【PROFILE】杉山すぴ豊 SUGIYAMA SUPI YUTAKA
アメコミ系映画ライター。雑誌や劇場パンフレットなどにコラムを執筆。アメコミ映画のイベントなどではトークショーも。大手広告会社のシニア・エグゼクティブ・ディレクターとしてアメコミ映画のキャンペーンも手がける。
興行界の常識を超えてきたのはいつもアメコミ映画だったという事実
「アベンジャーズ/エンドゲーム」は、今までマーベル・シネマティック・ユニバース(MCU)を見続けてきて本当によかった!と心から思える傑作でした。この作品の内容・レビューについては様々なところで多くの方やファンが書かれているので、ここでは視点を変えて「エンドゲーム」の大ヒットぶりについて振り返ってみましょう。
僕が原稿を書いている現時点で、全米興行成績7億8556万ドルで歴代2位(1位は「スター・ウォーズ:フォースの覚醒」の9億3666万ドル)、世界興行成績26億5000万ドルで歴代2位(1位は「アバター」の27億8800万ドル)です。

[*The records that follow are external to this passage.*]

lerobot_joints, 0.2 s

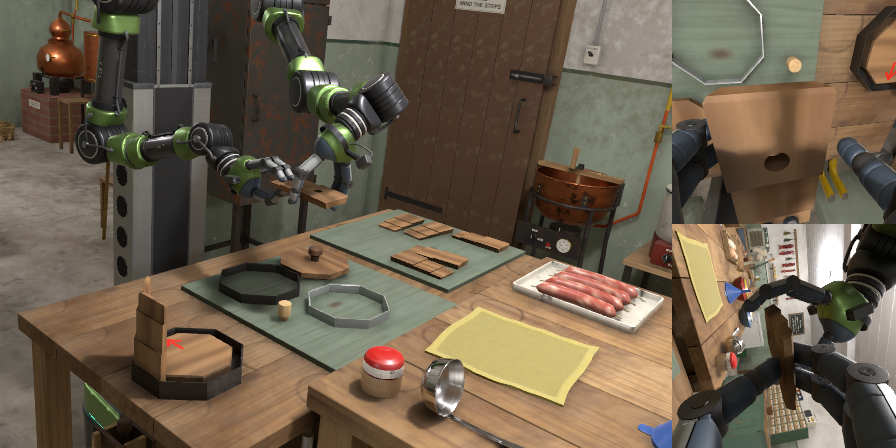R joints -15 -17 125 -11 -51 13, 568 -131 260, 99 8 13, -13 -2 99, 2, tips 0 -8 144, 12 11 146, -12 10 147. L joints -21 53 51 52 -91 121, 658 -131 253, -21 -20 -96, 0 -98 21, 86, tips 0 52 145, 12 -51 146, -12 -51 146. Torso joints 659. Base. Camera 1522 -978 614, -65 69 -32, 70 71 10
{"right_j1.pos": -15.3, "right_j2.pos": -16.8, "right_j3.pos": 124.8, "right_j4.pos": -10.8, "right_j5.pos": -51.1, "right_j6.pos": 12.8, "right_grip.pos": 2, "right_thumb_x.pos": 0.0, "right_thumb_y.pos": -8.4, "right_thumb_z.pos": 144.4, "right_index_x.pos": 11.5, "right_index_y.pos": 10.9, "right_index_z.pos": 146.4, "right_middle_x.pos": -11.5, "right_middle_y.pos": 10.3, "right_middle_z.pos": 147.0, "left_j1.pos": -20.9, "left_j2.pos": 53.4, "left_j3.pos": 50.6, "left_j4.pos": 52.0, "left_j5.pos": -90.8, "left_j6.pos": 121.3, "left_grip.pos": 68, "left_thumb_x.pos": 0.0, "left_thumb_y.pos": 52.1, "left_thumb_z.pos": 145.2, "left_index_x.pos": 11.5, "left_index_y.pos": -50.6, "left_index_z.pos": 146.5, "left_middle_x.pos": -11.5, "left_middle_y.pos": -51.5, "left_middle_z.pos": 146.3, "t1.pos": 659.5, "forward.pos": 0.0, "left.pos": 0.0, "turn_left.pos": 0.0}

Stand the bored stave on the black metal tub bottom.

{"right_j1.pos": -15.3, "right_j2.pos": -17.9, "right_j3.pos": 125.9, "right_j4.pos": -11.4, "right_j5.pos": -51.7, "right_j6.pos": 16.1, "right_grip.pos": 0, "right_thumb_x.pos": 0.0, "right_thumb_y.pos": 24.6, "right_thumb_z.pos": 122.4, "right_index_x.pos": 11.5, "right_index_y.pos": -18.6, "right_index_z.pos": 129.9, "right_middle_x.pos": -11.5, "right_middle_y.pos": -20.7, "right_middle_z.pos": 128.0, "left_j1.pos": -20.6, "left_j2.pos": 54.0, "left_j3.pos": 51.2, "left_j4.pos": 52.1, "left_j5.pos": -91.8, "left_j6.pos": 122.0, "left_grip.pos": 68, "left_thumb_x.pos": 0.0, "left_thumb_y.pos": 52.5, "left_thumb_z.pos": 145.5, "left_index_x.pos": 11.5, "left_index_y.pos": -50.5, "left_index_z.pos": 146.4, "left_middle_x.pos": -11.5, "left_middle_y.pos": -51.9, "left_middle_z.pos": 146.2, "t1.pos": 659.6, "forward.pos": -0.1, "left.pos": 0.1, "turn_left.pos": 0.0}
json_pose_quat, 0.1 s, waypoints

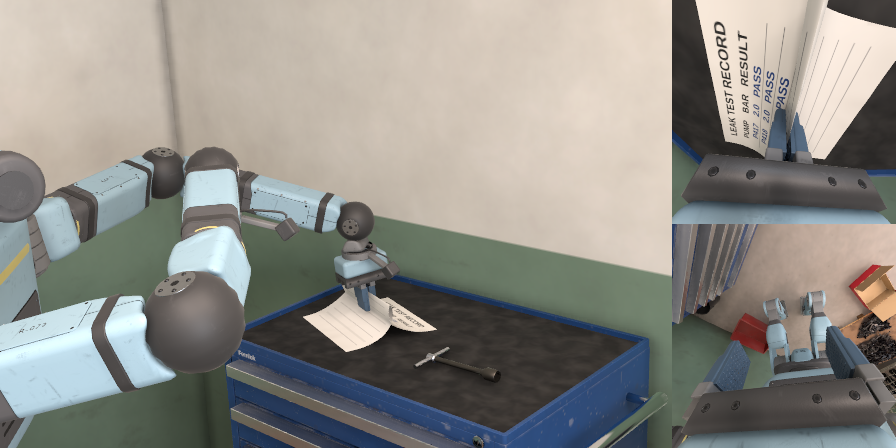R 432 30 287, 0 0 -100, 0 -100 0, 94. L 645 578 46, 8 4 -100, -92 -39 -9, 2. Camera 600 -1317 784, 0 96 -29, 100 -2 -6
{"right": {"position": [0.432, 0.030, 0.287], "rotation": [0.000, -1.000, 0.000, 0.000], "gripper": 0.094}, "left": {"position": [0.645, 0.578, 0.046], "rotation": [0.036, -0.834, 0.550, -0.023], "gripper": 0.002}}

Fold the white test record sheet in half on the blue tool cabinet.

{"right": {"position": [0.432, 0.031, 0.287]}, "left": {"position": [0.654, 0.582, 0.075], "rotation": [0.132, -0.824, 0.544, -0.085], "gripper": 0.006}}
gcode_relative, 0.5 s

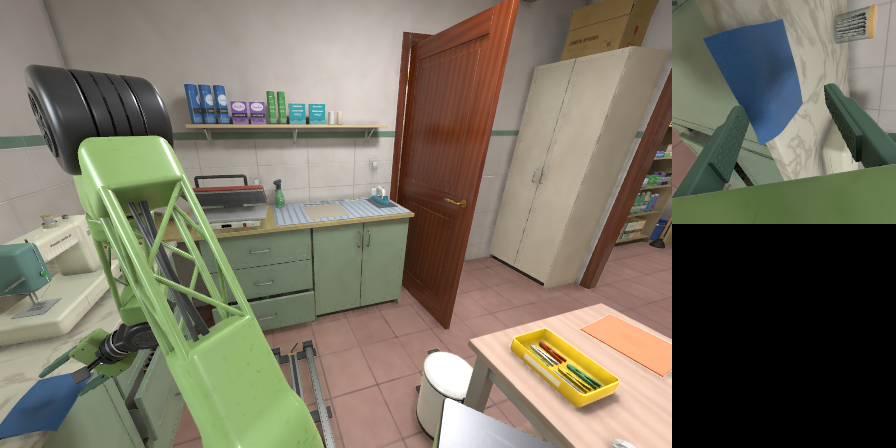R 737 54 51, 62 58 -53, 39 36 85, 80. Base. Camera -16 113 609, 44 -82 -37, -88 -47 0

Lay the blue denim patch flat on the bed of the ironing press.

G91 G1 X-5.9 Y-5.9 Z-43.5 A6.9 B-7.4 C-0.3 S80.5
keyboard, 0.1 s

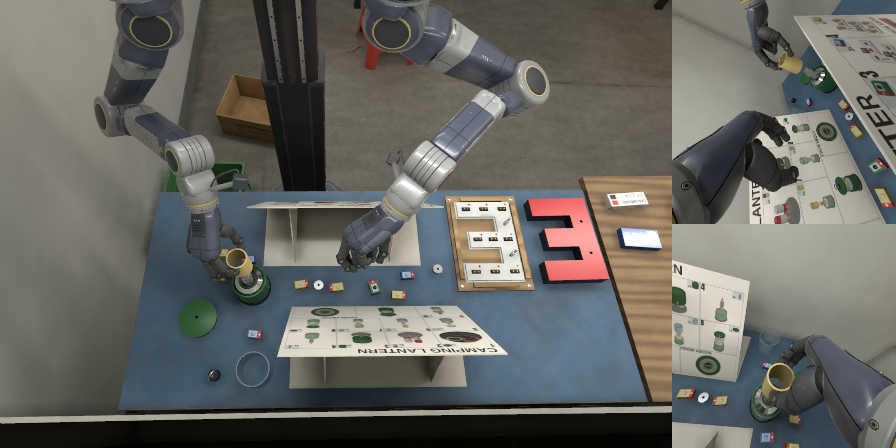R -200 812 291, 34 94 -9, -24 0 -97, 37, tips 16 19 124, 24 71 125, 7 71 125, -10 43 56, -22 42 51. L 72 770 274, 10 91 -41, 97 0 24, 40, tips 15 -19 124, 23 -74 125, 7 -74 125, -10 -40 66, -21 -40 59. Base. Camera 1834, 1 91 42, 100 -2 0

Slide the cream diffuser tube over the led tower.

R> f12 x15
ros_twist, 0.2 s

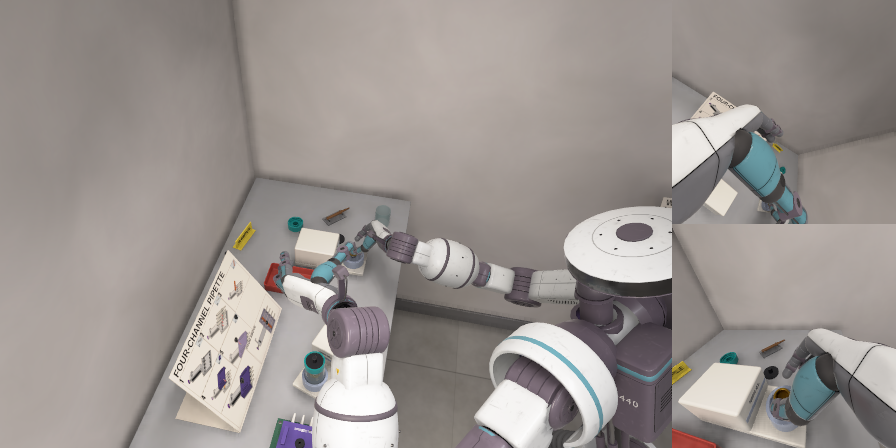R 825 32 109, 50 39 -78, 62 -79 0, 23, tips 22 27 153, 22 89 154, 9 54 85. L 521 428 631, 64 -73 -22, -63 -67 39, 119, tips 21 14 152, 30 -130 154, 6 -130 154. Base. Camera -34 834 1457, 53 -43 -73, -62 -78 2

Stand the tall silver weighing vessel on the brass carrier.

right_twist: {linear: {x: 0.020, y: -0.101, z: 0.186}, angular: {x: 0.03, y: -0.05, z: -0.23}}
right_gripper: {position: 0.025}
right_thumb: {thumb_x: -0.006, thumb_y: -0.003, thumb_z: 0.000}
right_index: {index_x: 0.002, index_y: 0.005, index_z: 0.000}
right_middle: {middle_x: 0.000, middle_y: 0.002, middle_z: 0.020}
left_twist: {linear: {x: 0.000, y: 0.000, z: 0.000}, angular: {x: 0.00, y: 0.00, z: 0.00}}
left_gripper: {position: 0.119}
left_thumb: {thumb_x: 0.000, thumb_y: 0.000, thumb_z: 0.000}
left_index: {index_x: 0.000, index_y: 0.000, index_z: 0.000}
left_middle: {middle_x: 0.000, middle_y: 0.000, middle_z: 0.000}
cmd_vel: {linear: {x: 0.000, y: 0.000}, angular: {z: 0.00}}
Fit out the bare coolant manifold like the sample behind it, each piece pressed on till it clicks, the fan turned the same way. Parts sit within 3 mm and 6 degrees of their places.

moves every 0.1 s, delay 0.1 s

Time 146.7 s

この数字はまだまだ伸びそうなので、それぞれの1位にどこまで迫れるかですね。
「エンドゲーム」が世界興行成績でそれまでずっと不動の2位だった「タイタニック」の数字を抜いた時、監督のジェームズ・キャメロンがアベンジャーズのマークでもあるAが大きく描かれた氷山がタイタニック号にぶつかる絵をツイートして「エンドゲーム」の大ヒットを祝いました。
昔、「スター・ウォーズ」が大ヒットして「ジョーズ」の記録を抜いた時、スピルバーグはR2-D2がジョーズのサメを吊り上げるイラストをルーカスにプレゼントしたそうですが、こういう称え方は楽しいですね。キャメロンはこのツイートで、「エンドゲームは映画業界がビッグな産業であることも証明してくれた」みたいなコメントを残しています。
「エンドゲーム」の社会現象的大ヒットは様々なエンタメがあふれるこの世界において、100年以上の歴史を持つ映画がいまだに娯楽の王者であることを示してくれたことへの嬉しさですね。
僕は今回の「エンドゲーム」がアメリカ映画史上、オープニング3日間で初の3億ドル突破ということに感慨深いものがあります。というのも、初の全米オープニング3日間2億ドル突破は12年の「アベンジャーズ」。では初のオープニング3日間1億ドル突破は?実は02年の「スパイダーマン」なんです!そうアメコミ・ヒーロー映画はいつも興行界の常識を超えてきたのです。
「ファンタジーと冒険には国境はないんだ」というスタン・リー氏の言葉が蘇ります
日本ではアメコミ物は(「スパイダーマン」を除き)ずっと当たらない、と言われていたのですが、今回の「エンドゲーム」は60億円を突破、あの「名探偵コナン」から週末ランキング1位を奪いました。5年前のゴールデンウィーク興行では「キャプテン・アメリカ/ウィンター・ソルジャー」は初登場4位でした。「名探偵コナン」が1位で、春休みから続くエルサ姫、クレヨンしんちゃんにも数字的に負けていました。
あれから5年。MCUは日本でもビッグ・コンテンツになったのです。アメリカのみならず、世界で、日本で、MCUがここまで人気になると、僕はスタン・リー氏のこの言葉を思い出します。「ファンタジーと冒険には国境はないんだ」。
一方で、アメコミ・ヒーロー映画ばかりが公開されることに批判的な意見もあります。でもMCUのおかげで、何度も映画館へ行く習慣を若い世代に作り上げたのは素晴らしいことだと思います。それがきっかけで、予告編を観て他の映画にも興味を持っていく。かくいう僕も、ゴジラ、ブルース・リー、パニック映画が定期的に上映されたことで映画館通いが始まりました。MCUはマーベルのみならず、映画館という素敵なユニバースへと導いてくれるのです。
さてMCUに先立ち、ハリウッドがアメコミ・ヒーロー物(特にマーベルに)注目する転機となったのが、00年に公開され大ヒットとなった20世紀フォックスの「X-MEN」。MCUは11年目ですが、X-MENシリーズは20年近く続いています。その最新作が「X-MEN:ダーク・フェニックス」。これが期待以上の面白さ!今までX-MENを見続けてきたよかった!と心から思える傑作。20世紀フォックスのディズニー買収に伴い、20世紀フォックス版X-MENの最終作ですが、それにふさわしいフィナーレです。ぜひ、みなさんも見てみてください。